FirstGroup will take over the West Coast line on December 9, with the franchise running for 13 years and four months. The DfT said the franchise deal was worth £5.5 billion over the lifetime of the contract.
Sir Richard said Virgin had submitted "a strong and deliverable bid based on improving customers' experience, increased investment and sustained innovation", adding: "To have bid more would have involved dramatic cuts to customer quality and considerable fare rises which we were unwilling to entertain."

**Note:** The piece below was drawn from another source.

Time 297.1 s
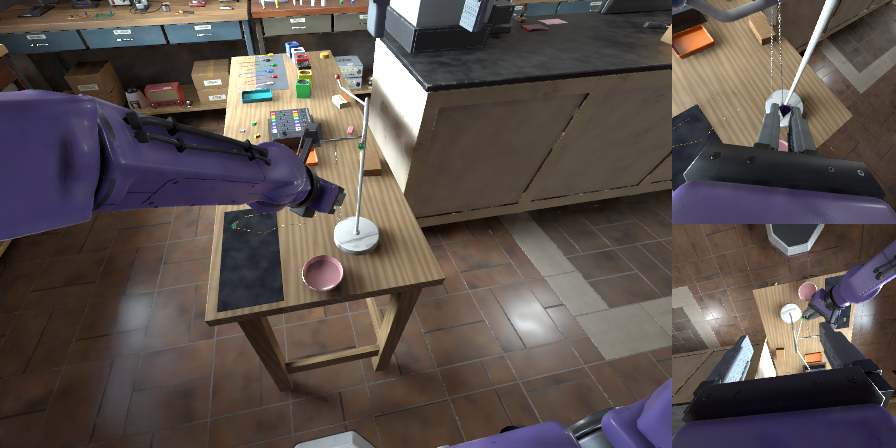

FirstGroup chief executive Tim O'Toole said the company was delighted to win the franchise. He went on "We will be making significant improvements including reduced journey times and introducing new direct services. In support of our commitment to generate increased passenger growth we will be reducing standard anytime fares by 15% on average."
Announcing the new franchise winner, Rail Minister Theresa Villiers said the deal would deliver "big improvements for passengers, with more seats and plans for more services".
But RMT union general secretary Bob Crow said: "FirstGroup and the Government should be left in no doubt that we will mount a massive industrial, political and public campaign to stop any attacks on our members' jobs and the services that they provide to the travelling public as a result of this franchise award."
Manuel Cortes, leader of the Transport Salaried Staffs Association rail union, said: "This crazy franchise lottery, where the highest bidder scoops the pot, means that passengers will have to pay inflation-busting fare rises on the busiest line in the UK for the next 14 years.
"That is the only way that FirstGroup will be able to pay their annual £500 million premium to Chancellor George Osborne as well as rewarding their shareholders with profits."